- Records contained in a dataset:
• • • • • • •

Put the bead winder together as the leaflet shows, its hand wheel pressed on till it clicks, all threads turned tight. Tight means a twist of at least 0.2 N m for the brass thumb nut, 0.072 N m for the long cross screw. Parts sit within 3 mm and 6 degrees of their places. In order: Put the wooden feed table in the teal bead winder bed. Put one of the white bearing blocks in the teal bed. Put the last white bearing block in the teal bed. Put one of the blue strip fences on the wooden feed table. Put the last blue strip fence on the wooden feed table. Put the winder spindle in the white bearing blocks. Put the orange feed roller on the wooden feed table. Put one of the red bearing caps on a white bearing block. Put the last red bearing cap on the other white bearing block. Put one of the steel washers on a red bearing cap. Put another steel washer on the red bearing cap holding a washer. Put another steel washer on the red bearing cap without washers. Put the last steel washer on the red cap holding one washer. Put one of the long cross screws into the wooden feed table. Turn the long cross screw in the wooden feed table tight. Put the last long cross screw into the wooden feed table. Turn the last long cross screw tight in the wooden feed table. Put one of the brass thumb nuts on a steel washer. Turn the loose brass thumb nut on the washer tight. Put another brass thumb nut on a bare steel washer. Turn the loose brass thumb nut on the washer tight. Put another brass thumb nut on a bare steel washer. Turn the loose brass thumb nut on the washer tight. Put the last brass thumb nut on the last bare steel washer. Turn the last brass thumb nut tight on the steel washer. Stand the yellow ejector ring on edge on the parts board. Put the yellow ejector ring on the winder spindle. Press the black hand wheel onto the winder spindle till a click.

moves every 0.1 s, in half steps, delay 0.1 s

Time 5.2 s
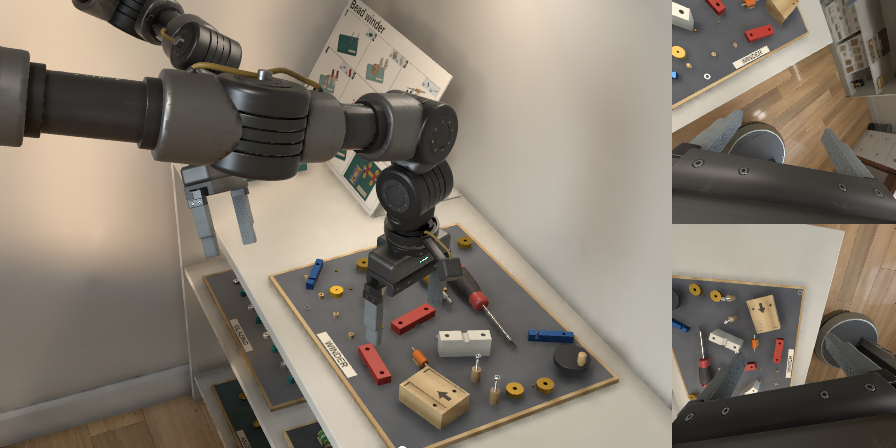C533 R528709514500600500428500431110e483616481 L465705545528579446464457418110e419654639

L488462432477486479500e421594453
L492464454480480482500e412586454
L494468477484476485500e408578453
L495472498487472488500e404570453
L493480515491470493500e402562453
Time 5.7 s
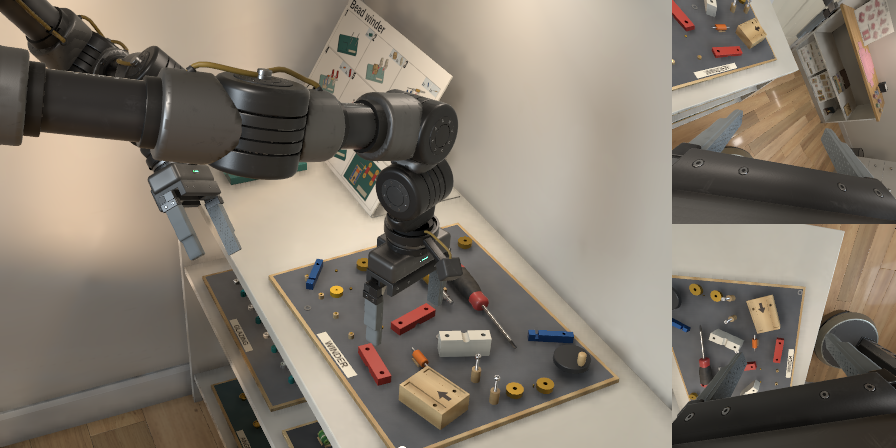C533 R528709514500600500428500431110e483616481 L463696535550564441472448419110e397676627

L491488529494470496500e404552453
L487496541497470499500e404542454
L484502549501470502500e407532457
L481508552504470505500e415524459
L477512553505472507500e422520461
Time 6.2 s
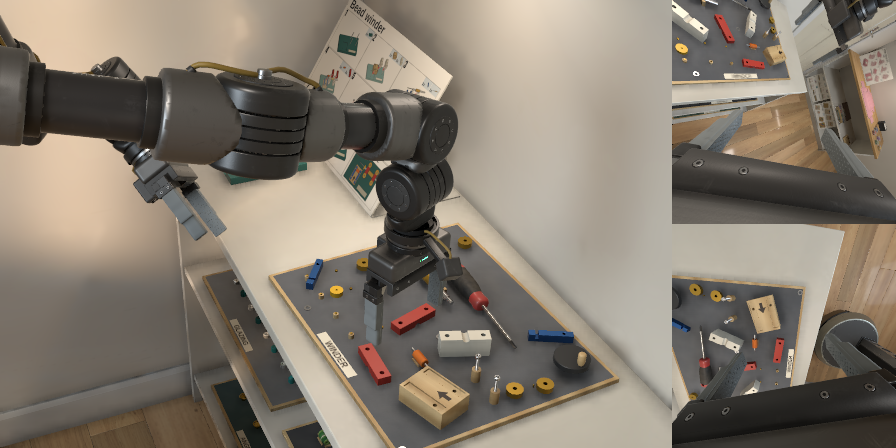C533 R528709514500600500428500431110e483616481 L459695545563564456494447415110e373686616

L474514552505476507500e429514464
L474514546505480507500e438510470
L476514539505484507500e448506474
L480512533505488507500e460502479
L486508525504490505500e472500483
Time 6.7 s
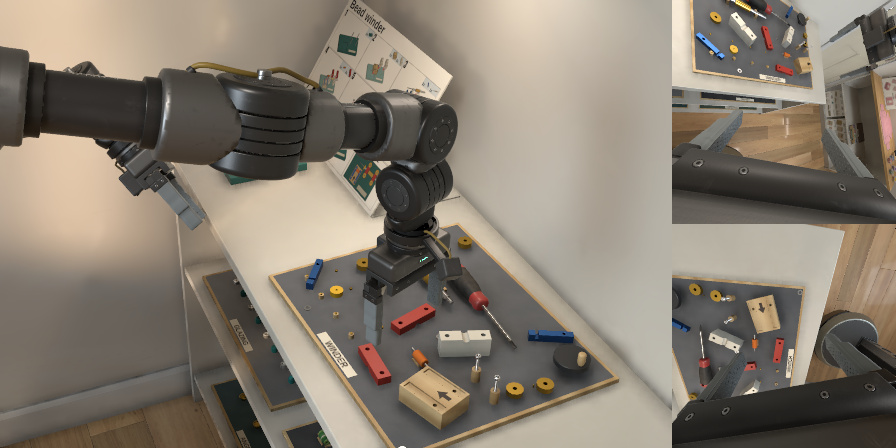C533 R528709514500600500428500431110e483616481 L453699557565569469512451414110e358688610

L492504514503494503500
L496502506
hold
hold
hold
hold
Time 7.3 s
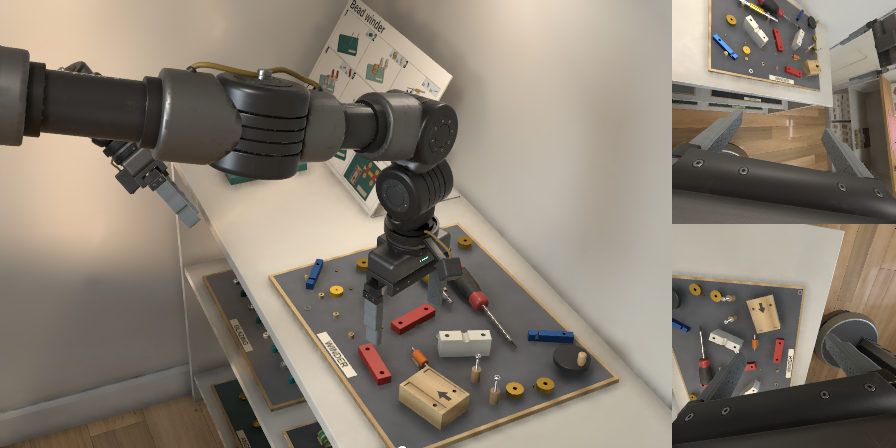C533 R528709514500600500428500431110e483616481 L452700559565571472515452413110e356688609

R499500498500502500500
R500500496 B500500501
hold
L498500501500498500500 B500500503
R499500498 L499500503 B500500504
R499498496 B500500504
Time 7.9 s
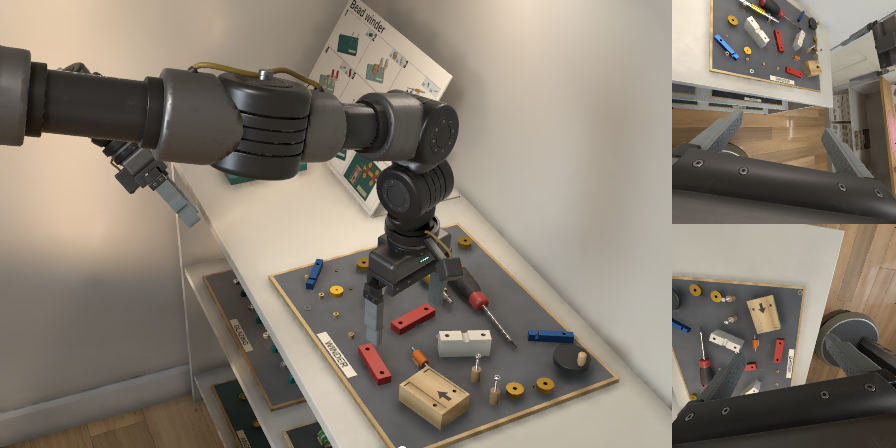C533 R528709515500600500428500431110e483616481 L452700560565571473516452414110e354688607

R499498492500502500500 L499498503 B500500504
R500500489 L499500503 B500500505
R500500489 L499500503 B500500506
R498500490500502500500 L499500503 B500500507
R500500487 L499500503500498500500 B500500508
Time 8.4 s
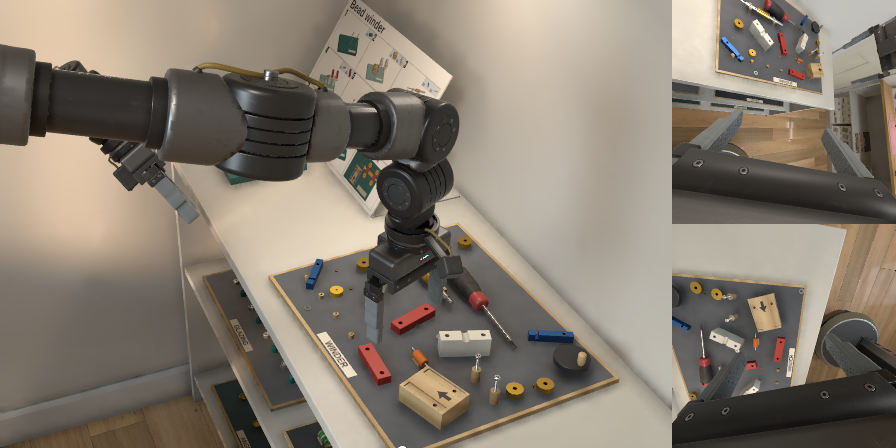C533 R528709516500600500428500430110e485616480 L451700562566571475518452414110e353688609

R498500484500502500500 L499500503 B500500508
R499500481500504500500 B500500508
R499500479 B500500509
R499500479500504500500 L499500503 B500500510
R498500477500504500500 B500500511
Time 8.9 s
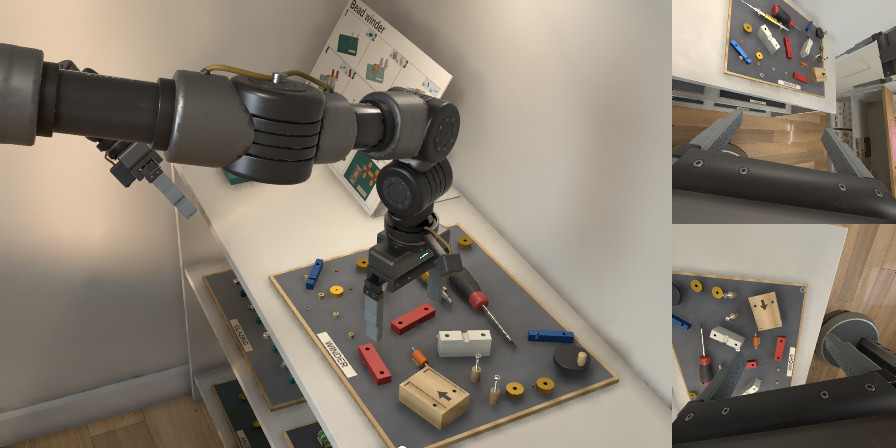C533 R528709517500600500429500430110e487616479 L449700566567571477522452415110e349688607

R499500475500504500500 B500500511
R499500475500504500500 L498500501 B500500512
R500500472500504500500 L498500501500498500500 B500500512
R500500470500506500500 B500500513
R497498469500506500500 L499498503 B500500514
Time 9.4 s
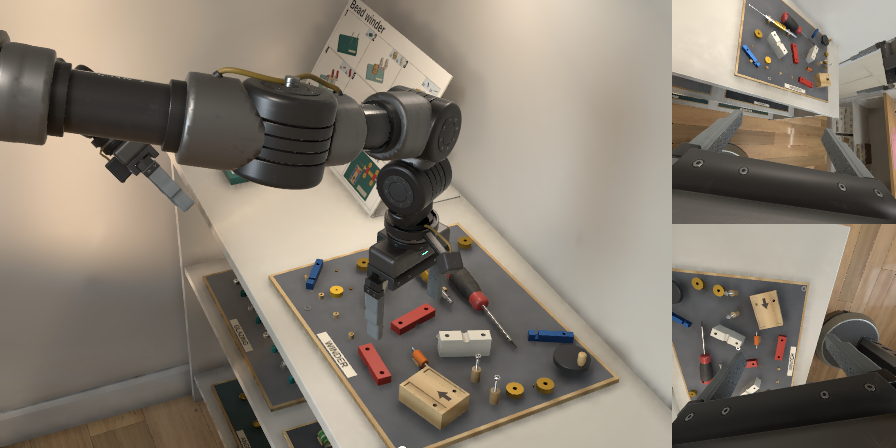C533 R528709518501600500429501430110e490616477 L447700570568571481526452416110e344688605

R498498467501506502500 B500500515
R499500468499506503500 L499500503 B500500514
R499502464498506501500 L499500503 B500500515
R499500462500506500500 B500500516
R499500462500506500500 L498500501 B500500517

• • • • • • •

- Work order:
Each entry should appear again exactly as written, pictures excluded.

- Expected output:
Put the bead winder together as the leaflet shows, its hand wheel pressed on till it clicks, all threads turned tight. Tight means a twist of at least 0.2 N m for the brass thumb nut, 0.072 N m for the long cross screw. Parts sit within 3 mm and 6 degrees of their places. In order: Put the wooden feed table in the teal bead winder bed. Put one of the white bearing blocks in the teal bed. Put the last white bearing block in the teal bed. Put one of the blue strip fences on the wooden feed table. Put the last blue strip fence on the wooden feed table. Put the winder spindle in the white bearing blocks. Put the orange feed roller on the wooden feed table. Put one of the red bearing caps on a white bearing block. Put the last red bearing cap on the other white bearing block. Put one of the steel washers on a red bearing cap. Put another steel washer on the red bearing cap holding a washer. Put another steel washer on the red bearing cap without washers. Put the last steel washer on the red cap holding one washer. Put one of the long cross screws into the wooden feed table. Turn the long cross screw in the wooden feed table tight. Put the last long cross screw into the wooden feed table. Turn the last long cross screw tight in the wooden feed table. Put one of the brass thumb nuts on a steel washer. Turn the loose brass thumb nut on the washer tight. Put another brass thumb nut on a bare steel washer. Turn the loose brass thumb nut on the washer tight. Put another brass thumb nut on a bare steel washer. Turn the loose brass thumb nut on the washer tight. Put the last brass thumb nut on the last bare steel washer. Turn the last brass thumb nut tight on the steel washer. Stand the yellow ejector ring on edge on the parts board. Put the yellow ejector ring on the winder spindle. Press the black hand wheel onto the winder spindle till a click.

moves every 0.1 s, in half steps, delay 0.1 s

Time 5.2 s
C533 R528709514500600500428500431110e483616481 L465705545528579446464457418110e419654639

L488462432477486479500e421594453
L492464454480480482500e412586454
L494468477484476485500e408578453
L495472498487472488500e404570453
L493480515491470493500e402562453
Time 5.7 s
C533 R528709514500600500428500431110e483616481 L463696535550564441472448419110e397676627

L491488529494470496500e404552453
L487496541497470499500e404542454
L484502549501470502500e407532457
L481508552504470505500e415524459
L477512553505472507500e422520461
Time 6.2 s
C533 R528709514500600500428500431110e483616481 L459695545563564456494447415110e373686616

L474514552505476507500e429514464
L474514546505480507500e438510470
L476514539505484507500e448506474
L480512533505488507500e460502479
L486508525504490505500e472500483
Time 6.7 s
C533 R528709514500600500428500431110e483616481 L453699557565569469512451414110e358688610

L492504514503494503500
L496502506
hold
hold
hold
hold
Time 7.3 s
C533 R528709514500600500428500431110e483616481 L452700559565571472515452413110e356688609

R499500498500502500500
R500500496 B500500501
hold
L498500501500498500500 B500500503
R499500498 L499500503 B500500504
R499498496 B500500504
Time 7.9 s
C533 R528709515500600500428500431110e483616481 L452700560565571473516452414110e354688607

R499498492500502500500 L499498503 B500500504
R500500489 L499500503 B500500505
R500500489 L499500503 B500500506
R498500490500502500500 L499500503 B500500507
R500500487 L499500503500498500500 B500500508
Time 8.4 s
C533 R528709516500600500428500430110e485616480 L451700562566571475518452414110e353688609

R498500484500502500500 L499500503 B500500508
R499500481500504500500 B500500508
R499500479 B500500509
R499500479500504500500 L499500503 B500500510
R498500477500504500500 B500500511
Time 8.9 s
C533 R528709517500600500429500430110e487616479 L449700566567571477522452415110e349688607

R499500475500504500500 B500500511
R499500475500504500500 L498500501 B500500512
R500500472500504500500 L498500501500498500500 B500500512
R500500470500506500500 B500500513
R497498469500506500500 L499498503 B500500514
Time 9.4 s
C533 R528709518501600500429501430110e490616477 L447700570568571481526452416110e344688605

R498498467501506502500 B500500515
R499500468499506503500 L499500503 B500500514
R499502464498506501500 L499500503 B500500515
R499500462500506500500 B500500516
R499500462500506500500 L498500501 B500500517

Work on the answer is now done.